3Y-TZP substrates were cleaned and dried. Micropatterned silica coatings (mpSiO 2 ) were prepared by pouring (40 ul) the sol on the PDMS mold and then pressing against the substrate ( Fig. 1 g). After drying for 2 h, the mold was removed ( Fig. 1 h). This technique is a modification of the pioneering work by Marzolin et al. . Afterwards, the samples were evaluated under light microscopy, and then sintered at 500 °C for 60 min to produce micropatterned silica coating on 3Y-TZP substrates. The samples were characterized post-sintering via SEM.
2.3
Cell culture
MG63 cells (ATCC, USA) were cultured in α-minimal essential medium (α-MEM, Sigma, USA) containing 10% fetal bovine serum (ATCC, USA), penicillin–streptomycin (100 IU/ml and 10 mg/ml, respectively) (Sigma), gentamicin–amphotericin B (10 μg/ml and 0.25 μg/ml, Invitrogen, USA), ascorbic acid (50 μg/ml, Sigma), and l -glutamine (2 mM, Sigma). The cells were seeded at a density of 2 × 10 4 cells/cm 2 on bare and silica coated (micropatterned and flat) zirconia and control group samples (tissue culture-treated polystyrene, TCP). All cultures were incubated for 3 different time points (1, 4 and 7 d). Then, the cells were washed twice with 37 °C PBS, fixed in 10% (v/v) neutral buffered formalin (Ted Pella, USA) for 15 min, and prepared for SEM and epifluorescence microscopy.
2.4
Morphology and proliferation
For morphology evaluation via MIF (Eclipse TE2000-5, Nikon, Japan), the cells were washed and permeabilized with 0.1% (v/v) Triton X-100 for 30 min. F-actin filaments were stained using alexafluor phalloidin (Invitrogen, USA) for 30 min. Nuclei were stained with a buffer of propidium iodide and RNase (BD Pharmigen, USA) at 4 °C for 15 min and washed with PBS.

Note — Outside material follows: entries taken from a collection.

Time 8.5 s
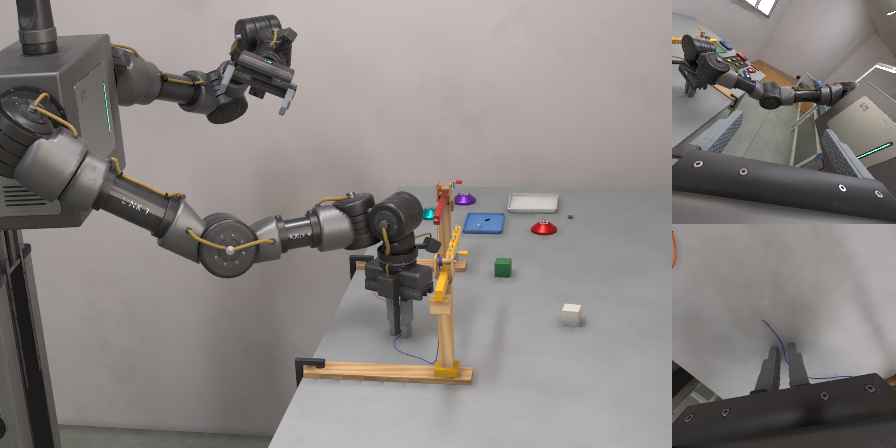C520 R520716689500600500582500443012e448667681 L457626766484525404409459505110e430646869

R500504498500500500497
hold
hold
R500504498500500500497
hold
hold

For morphology evaluation via SEM, the cells were dehydrated in graded ethanol and hexamethyldisilazane (HMDS, Ted Pella, USA) solutions (50–100%), respectively . The samples were then gold-coated and visualized by SEM.
2.5
Viability/proliferation
Proliferation was evaluated using the alamar blue assay, a simple, non-reactive assay based on the oxidation–reduction of resuzarim, a non-fluorescent blue component that is reduced by living cells to a fluorescent pink component. Briefly, fresh medium with 10% alamar blue (v/v) (Sigma) was added, and incubated for 3 h. 100 μl of the medium was then transferred to a 96-well plate and a microplate reader (Infinite F-500, Tecan Trading AG, Switzerland) was used to quantify the fluorescence (at 535 nm excitation wavelength and 590 emission wavelength).
All cell culture experiments were carried out in duplicated ( n = 3) and results were expressed in relative to TCP Statistical analysis of the viability/metabolic activity was performed using one-way ANOVA/Tukey HSD post hoc test. Levels of p < 0.05 were considered to be statistically significant.